What can you do to safeguard yourself against Breast Cancer?

By Dr. Aditi Chaturvedi in Breast Cancer

Oct 11 , 2022 | 3 min read

Breast Cancer is the most common cancer worldwide and the most common cancer affecting women in India. Western data suggests that it affects 1 in 8 women, whereas, in India, the number varies between 1 in 22 women to 1 in 60 women in various areas.

It is well established as a disease with a high cure rate of>90% if detected early, in stages I and II. However, the problem is that most of our patients in India are still diagnosed at an advanced stage.
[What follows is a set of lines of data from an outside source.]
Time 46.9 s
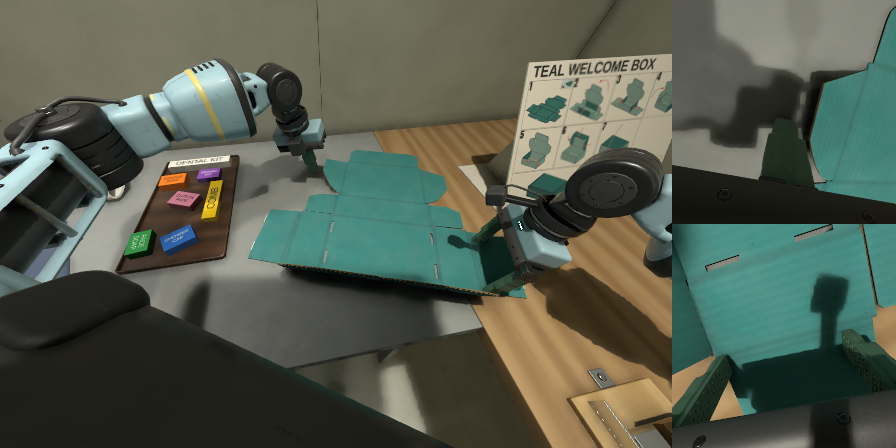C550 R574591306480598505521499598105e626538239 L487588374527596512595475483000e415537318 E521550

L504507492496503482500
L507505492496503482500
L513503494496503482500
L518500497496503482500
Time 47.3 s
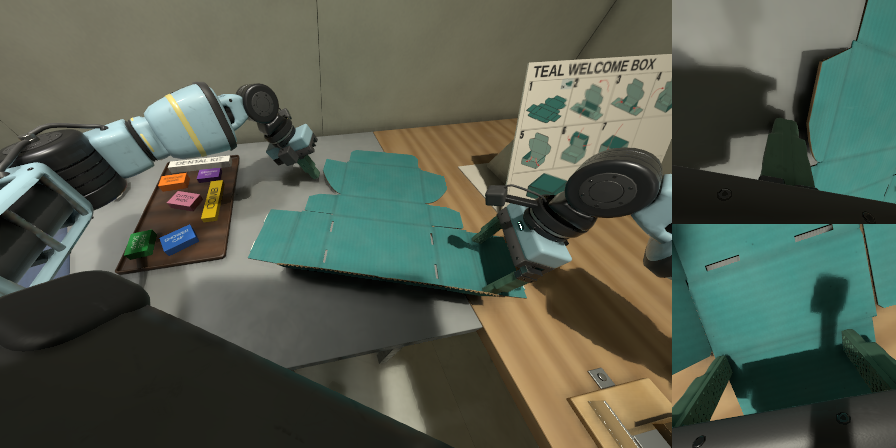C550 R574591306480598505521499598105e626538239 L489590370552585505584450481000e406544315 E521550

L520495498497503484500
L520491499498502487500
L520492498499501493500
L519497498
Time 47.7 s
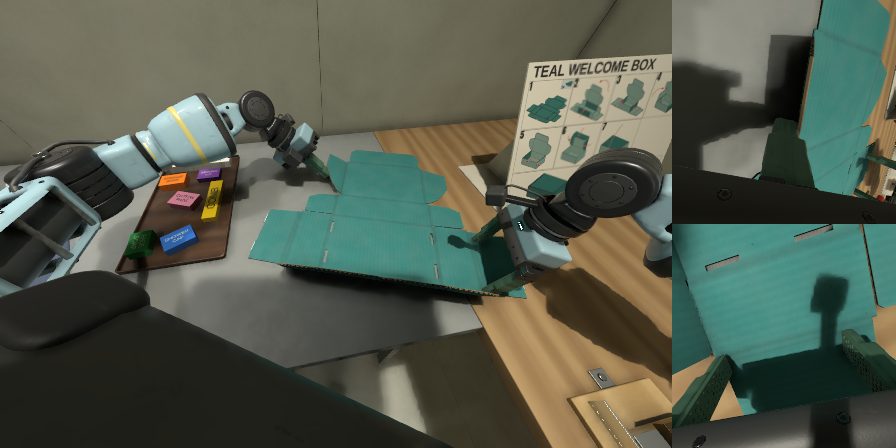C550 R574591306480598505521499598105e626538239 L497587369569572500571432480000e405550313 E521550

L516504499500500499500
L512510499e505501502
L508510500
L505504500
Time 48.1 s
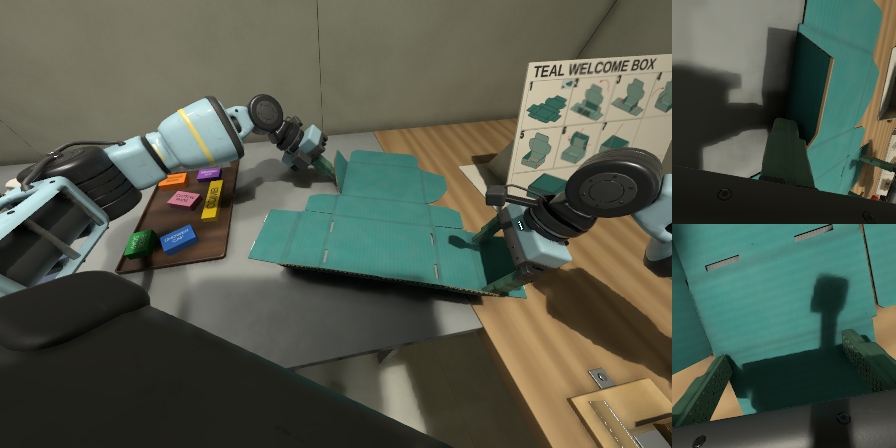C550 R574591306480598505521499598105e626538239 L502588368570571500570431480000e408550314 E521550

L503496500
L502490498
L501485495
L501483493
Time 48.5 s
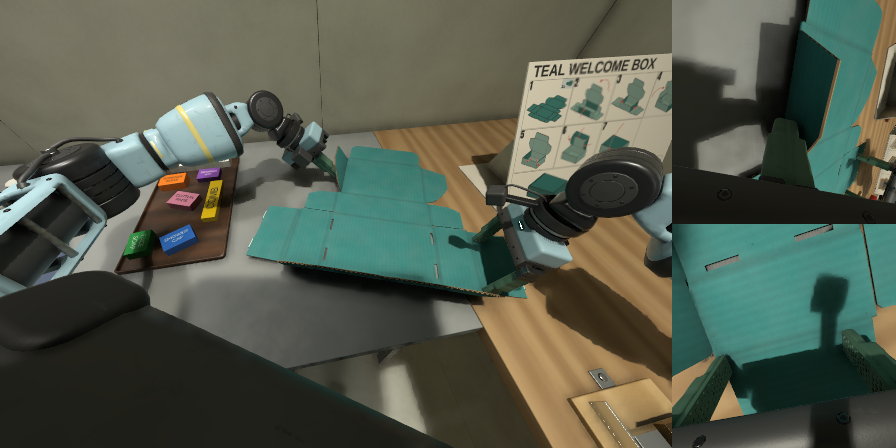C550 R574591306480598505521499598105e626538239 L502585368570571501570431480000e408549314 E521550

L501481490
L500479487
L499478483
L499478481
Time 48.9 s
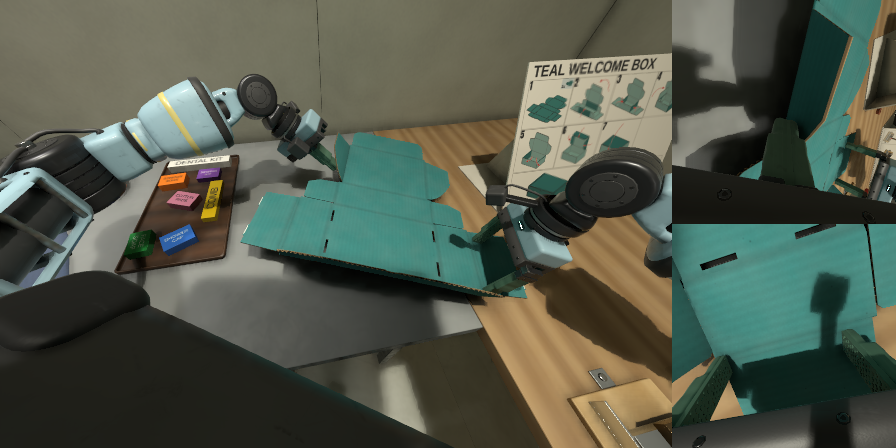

This trend is gradually changing, especially in metropolitan cities, where awareness and routine checkups are becoming more common.

To curb this menace, the key step is to create awareness and empower people with correct information to lower the risk of developing this disease and help them detect any problem at the earliest stage

The first thing to understand is that each of us is at risk of developing breast cancer, irrespective of age or family history. Although everyone is at risk, there are certain simple measures that everyone should practice and teach people around them:

  1. Monthly Breast Self Exam: Every person above the age of 18 should develop a habit of examining their breasts systematically once a month just a few days after their periods, if menstruating, or on any day of the month if postmenopausal. A Breast Self Exam is quite easy to perform: you must first look at the breasts in the mirror to ensure there is no change in the breast, nipple or overlying skin.

    Secondly, feel the breasts: Use the flat of the opposite hand and cover the entire breast in a spiral manner; end the procedure by feeling your armpits and gently pressing the nipple. The key is to do this monthly so that you know what’s normal for your breasts, pick up any change early, and it barely takes a few minutes. A painless lump in the breast is the most common presentation of breast cancer.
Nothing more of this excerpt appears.